When we use packages, we own the deployment, which means that we don't have to utilize a whole bunch of extra infrastructure and communication layers for some tiny concern, and we don't have to pay for it either.
In addition to horrible DX, we have to deal with:
- All of these services mean excess cloud infrastructure that's expensive, mostly idle, and terrible for the environment.
- Artificially limited capacity (rate-limiting, space, etc.), which means more work design and scale.
- Our app's failure surface area increases because there are more points of failure (with the upside that someone else maintains it), which is especially painful when we use services for integral functionality.
That's why, given a choice between a package and a third-party service, I'll pick the package pretty much every time unless there's some specific infrastructure on offer that I don't want to maintain myself.
Opinionated problems
So, using packages and monolithic deployments is incredibly effective.

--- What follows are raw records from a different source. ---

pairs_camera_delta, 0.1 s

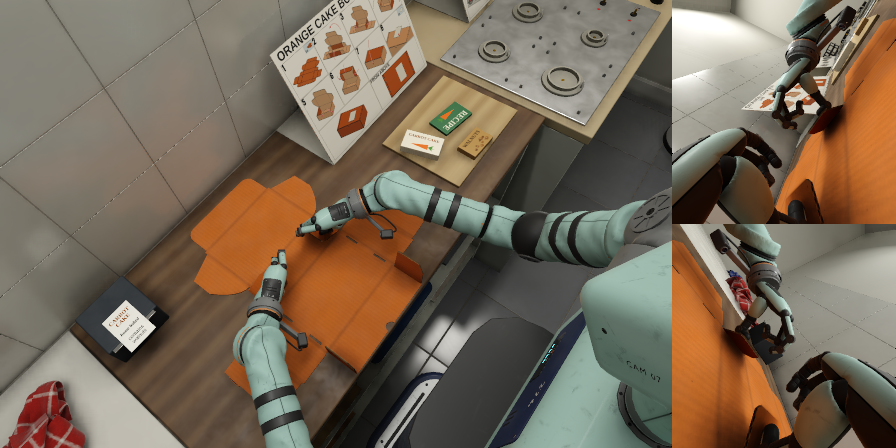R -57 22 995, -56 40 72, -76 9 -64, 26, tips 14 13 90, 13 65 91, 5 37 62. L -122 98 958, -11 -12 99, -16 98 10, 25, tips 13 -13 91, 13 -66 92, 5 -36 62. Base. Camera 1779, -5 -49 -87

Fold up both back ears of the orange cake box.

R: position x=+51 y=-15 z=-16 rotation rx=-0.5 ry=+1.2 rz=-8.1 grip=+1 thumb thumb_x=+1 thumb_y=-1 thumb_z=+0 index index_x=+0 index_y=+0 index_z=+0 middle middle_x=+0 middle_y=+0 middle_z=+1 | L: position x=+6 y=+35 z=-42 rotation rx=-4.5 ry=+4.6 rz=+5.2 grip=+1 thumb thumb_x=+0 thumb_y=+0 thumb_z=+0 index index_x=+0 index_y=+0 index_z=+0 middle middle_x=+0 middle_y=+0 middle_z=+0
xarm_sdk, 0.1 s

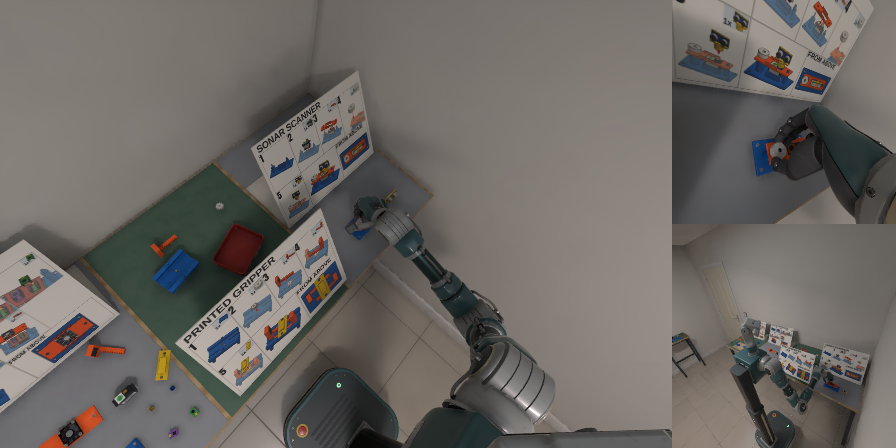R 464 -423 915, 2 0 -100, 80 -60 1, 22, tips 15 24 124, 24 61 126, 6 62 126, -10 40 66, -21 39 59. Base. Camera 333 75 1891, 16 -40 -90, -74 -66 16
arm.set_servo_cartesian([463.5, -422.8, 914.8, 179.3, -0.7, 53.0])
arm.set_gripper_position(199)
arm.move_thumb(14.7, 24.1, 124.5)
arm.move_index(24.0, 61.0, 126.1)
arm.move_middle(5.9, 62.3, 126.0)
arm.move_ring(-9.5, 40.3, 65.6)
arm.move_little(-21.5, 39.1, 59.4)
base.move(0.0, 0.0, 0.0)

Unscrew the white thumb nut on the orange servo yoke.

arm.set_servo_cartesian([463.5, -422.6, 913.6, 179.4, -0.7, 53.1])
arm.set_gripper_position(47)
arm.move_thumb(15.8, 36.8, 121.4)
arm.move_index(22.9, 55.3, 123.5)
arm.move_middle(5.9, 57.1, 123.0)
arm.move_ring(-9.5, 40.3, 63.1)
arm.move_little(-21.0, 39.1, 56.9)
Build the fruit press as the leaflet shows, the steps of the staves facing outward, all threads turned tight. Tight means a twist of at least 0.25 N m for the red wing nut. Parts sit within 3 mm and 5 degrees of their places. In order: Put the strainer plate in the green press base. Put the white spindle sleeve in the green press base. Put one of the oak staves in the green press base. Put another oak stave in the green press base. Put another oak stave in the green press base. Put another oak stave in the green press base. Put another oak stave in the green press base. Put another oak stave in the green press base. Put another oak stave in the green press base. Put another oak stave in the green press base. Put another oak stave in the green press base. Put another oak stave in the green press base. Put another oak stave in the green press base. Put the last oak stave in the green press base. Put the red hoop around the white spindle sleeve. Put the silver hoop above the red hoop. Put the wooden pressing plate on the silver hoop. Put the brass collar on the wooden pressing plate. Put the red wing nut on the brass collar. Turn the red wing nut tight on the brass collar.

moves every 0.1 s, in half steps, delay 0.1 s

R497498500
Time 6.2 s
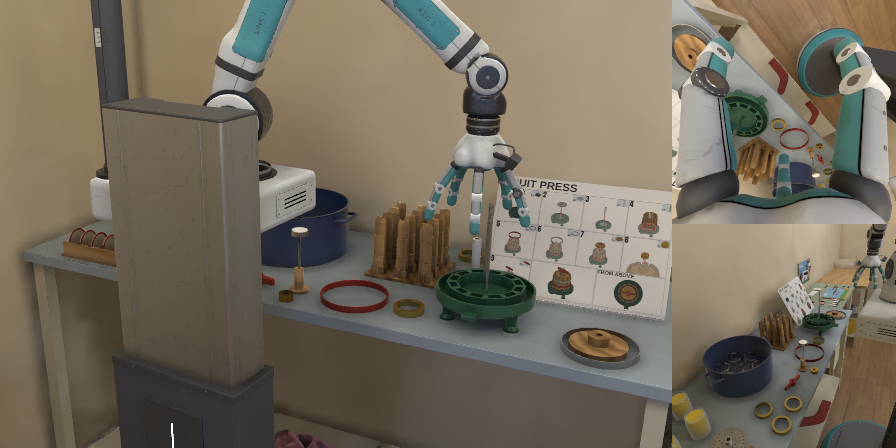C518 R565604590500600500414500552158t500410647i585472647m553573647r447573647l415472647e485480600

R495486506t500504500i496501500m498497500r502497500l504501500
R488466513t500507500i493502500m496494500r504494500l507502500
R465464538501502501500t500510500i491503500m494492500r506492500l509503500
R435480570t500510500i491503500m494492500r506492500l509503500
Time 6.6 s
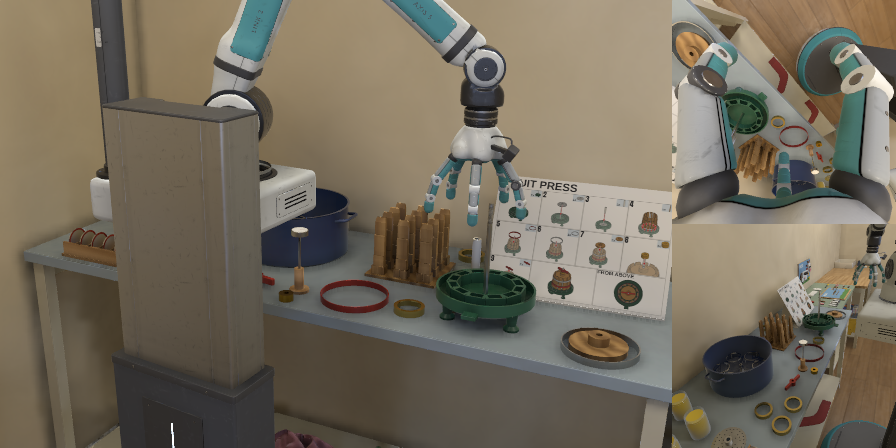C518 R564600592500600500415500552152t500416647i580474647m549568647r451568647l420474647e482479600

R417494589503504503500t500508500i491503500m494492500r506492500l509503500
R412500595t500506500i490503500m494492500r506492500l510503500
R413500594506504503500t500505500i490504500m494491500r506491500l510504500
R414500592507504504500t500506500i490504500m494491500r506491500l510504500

But, communities like Node's tend to lean toward unopinionated stacks and can't make enough assumptions to build something like a robust authentication package since it's a full stack concern. In order to implement auth you need to:
- Know what email service provider you're using and how to format your emails.
- Know how to read and persist users safely (no injection vulnerabilities, appropriate hashing, and so on)
- Know about your UI and enforce username format and password length requirements.
- Rate limiting middleware for auth endpoints
- A way to manage blocked users
- Possibly integrate with a 2FA service.
- Integrate with some kind of session store.
- ...
These are problems that require opinions in hand to solve. It's not up to the auth package to decide which database or ESP you want to use. Since the packages aren't getting us far enough, businesses capitalize, and the Node community reaches for services like Firebase, Supabase, or Auth0. Large companies don't like distributing source anyway because they want to gate their code to monetize it; sticking it behind a service is an easy way to do that, and it also solves the problem of needing opinions: Now you get their opinions, but you don't have to think about it because they manage the implementation, which sucks for all of the reasons listed above.
I'm already paying for my own cloud infra, so I ought to be able to set and check a session cookie with my own resources. Yes, auth is a little involved, but it's definitely doable. So, if you're like me, the next logical step is to look for more opinionated solutions (think hackathon starter kit or boilerplate). There are a lot of devs that will say you just do this and you're done. Unfortunately, every boilerplate-y solution that I've seen has major security issues and falls short of a complete solution. Features like password reset are usually non-existent, even though they're essential to every app.
And, of course, it's not just auth. To have modern amenities in a full-stack app, we're going to need much more: automated test support (setup and teardown), a bundler, database migrations, a way to handle the request lifecycle on the frontend and backend along with validations, a bunch of glue to hold it all together, and more. But, none of the big players are going to push code oriented solutions for these problems because they can't make enough money on it. They'd have to release their source and pitch it to a bunch of people who are, by definition, trying to get out of paying more money and getting sucked into their services which is not a great target demo. You can make a little money at this, but they want to make bank. This solution is too involved and too efficient for the consumer for them to make a ton of money.
But I'm small potatoes, it's a right-sized problem for me to tackle, and I'd be thrilled if I made just a little bit of money at it. That's why I built Sapling. Better still, I stuck a very breathable license on it because I want you to be able to hack on it and use it for whatever you want.